Physical characteristics
- • location: Wainui
- • coordinates: 36°36′10″S 174°36′38″E﻿ / ﻿36.6027°S 174.6106°E
- Mouth: Whangaparāoa Bay
- • coordinates: 36°35′54″S 174°42′06″E﻿ / ﻿36.5984°S 174.7018°E
- Length: 10 km (6 mi)

Basin features
- Progression: Ōrewa River → Whangaparāoa Bay → Hauraki Gulf
- • right: Waterloo Creek

= Ōrewa River =

The Ōrewa River is a river of the Auckland Region of New Zealand's North Island. It flows east to reach Whangaparāoa Bay just to the north of Whangaparāoa Peninsula. The town of Orewa is near the river's mouth.

==Geography==

The Ōrewa River begins as a freshwater river flowing east through the Hibiscus Coast area.
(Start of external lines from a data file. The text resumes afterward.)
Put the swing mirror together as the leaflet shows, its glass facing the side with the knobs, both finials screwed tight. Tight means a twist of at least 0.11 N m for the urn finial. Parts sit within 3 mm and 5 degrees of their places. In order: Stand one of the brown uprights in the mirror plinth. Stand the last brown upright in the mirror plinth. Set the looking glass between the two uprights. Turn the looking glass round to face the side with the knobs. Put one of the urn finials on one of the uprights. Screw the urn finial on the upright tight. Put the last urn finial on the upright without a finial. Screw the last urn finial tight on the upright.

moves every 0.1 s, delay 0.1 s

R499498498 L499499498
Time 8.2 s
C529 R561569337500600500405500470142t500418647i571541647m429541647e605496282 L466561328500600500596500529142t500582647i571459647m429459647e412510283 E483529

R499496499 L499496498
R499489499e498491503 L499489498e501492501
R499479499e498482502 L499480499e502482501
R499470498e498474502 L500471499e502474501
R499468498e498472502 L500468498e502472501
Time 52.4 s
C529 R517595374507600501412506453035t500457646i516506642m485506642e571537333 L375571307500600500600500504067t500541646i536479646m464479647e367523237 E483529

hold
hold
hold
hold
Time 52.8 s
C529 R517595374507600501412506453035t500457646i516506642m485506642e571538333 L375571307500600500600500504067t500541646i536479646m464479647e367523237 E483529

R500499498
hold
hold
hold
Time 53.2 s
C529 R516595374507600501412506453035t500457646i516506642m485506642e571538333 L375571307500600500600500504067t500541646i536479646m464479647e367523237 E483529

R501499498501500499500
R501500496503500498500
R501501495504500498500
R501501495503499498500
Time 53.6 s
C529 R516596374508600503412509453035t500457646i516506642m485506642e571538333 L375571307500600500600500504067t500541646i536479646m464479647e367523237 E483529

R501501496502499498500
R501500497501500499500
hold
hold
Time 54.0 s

As it reaches the Hauraki Gulf, the river forms a shallow estuary. The river has one major tributary, the Waterloo Creek, and has an island in the river estuary, Te Motu-o-Marae-Ariki, also known as Crocodile Island.

==History==

The Aotoetoe Portage allowed waka to cross between the Kaipara Harbour in the west to the Hauraki Gulf, via the Kaukapakapa River. A similar portage linked between the Kaukapakapa River and the Weiti River to the south.

==Amenities==

Te Ara Tahuna Estuary Walk is a circular walk around the Ōrewa River estuary.